Nemo autoreAnche nel suo romanzo, Nemo con gli altri due protagonisti, fra cui la deliziosa e coraggiosissima Ashlynn, affronta avventure ai limiti dell’incredibile. Si può dire che è una via di mezzo tra Indiana Jones e James Bond?
«Nemo per certi versi è l’eroe d’avventura perfetto. È coraggioso, affascinante, capace di togliersi dai guai in ogni situazione. Un genio che risolve i problemi con soluzioni innovative e spettacolari.Questo sicuramente lo fa assomigliare a tanti altri eroi della letteratura e del cinema (quelli citati, devo dire, sono tra i miei preferiti). Secondo me però Nemo ha anche qualcosa in più, che lo rende diverso dallo stereotipo dell’eroe e gli dà una dimensione più ampia, umana e “vera”. È il suo lato oscuro, fatto di responsabilità e di rabbia, di mistero. Bisogna ricordare che alla fine del romanzo Ventimila leghe sotto i mari, Nemo attacca e affonda una nave per molti versi innocente, e proprio questo episodio spingerà i suoi amici ad abbandonarlo.Proprio perché Nemo è un eroe in tumulto, che commette anche grandi errori, al suo fianco sono arrivati due personaggi che per me sono stati davvero divertenti da raccontare, tra cui Ashlynn. Ero timoroso di lasciare tanto spazio a una ragazza, perché, per uno scrittore maschio, le ragazze sono sempre più difficili da gestire sulla pagina. Ma in questo caso, Ashlynn il suo spazio se l’è preso. Sorprendendo anche me».

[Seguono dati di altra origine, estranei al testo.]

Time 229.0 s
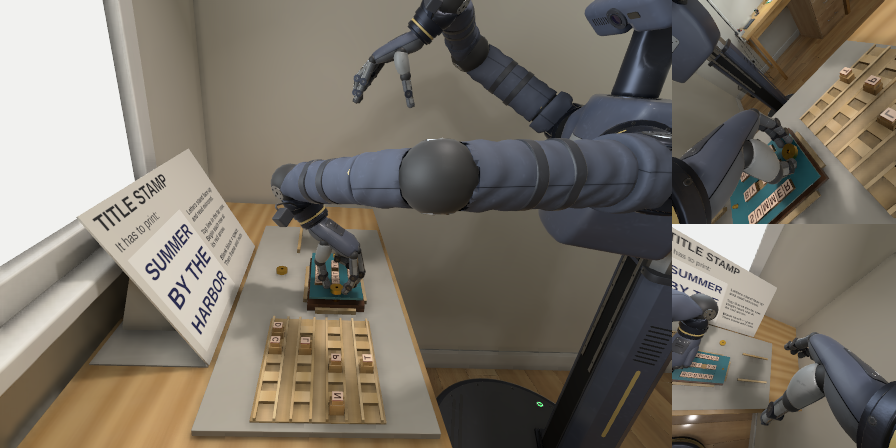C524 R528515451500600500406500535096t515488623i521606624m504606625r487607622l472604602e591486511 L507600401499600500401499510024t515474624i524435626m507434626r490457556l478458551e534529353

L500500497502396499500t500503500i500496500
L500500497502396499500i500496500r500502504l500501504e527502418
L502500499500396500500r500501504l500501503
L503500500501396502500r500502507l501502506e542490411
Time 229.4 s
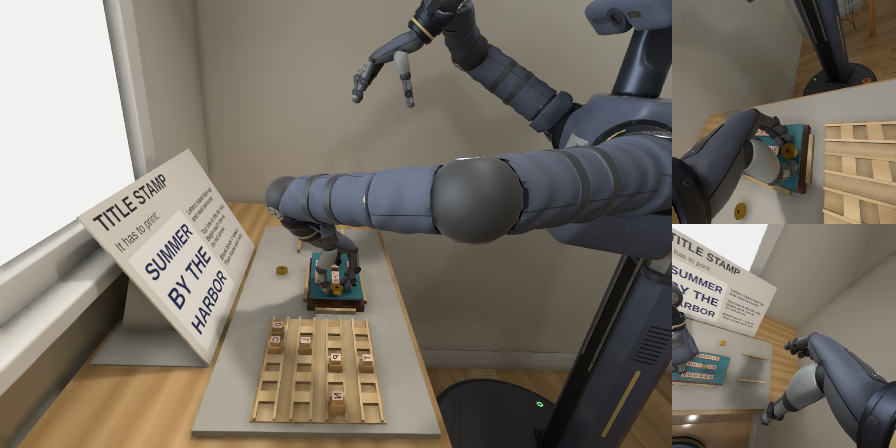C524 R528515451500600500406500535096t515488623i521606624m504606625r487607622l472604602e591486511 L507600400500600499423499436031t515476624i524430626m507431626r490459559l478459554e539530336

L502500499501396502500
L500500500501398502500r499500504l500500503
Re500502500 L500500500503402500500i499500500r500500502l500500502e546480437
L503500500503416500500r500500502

Ho letto la sua piccola biografia di Leonardo da Vinci della nuova interessante collana “I Grandissimi” (Ed. EL, 73 pagine, 7,50 euro). Ha scelto Leonardo, genio dallo sconfinato talento, perché in fondo l’avventura intellettuale è comunque avventura, superamento dei limiti umani?
«
Leonardo è un personaggio magnifico. Da piccolo mi affascinava perché era mancino, come me, e aveva trasformato questa caratteristica, che a volte è piuttosto scomoda, in un vantaggio e in un codice segreto. Ma studiando Leonardo per “I Grandissimi”, mi ha sorpreso un’altra cosa. Il fatto cioè che i suoi contemporanei non lo considerassero un genio assoluto, o almeno non con la stessa enfasi che usiamo noi moderni. Per questo, nella sua vita dovette affrontare numerose critiche, addirittura sberleffi, eppure continuò per la sua strada animato dalla sua incredibile e geniale curiosità. Infine, non posso dimenticare che Leonardo è stato l’inventore del sottomarino. Anche Verne, credo, per tanti versi è partito da lui».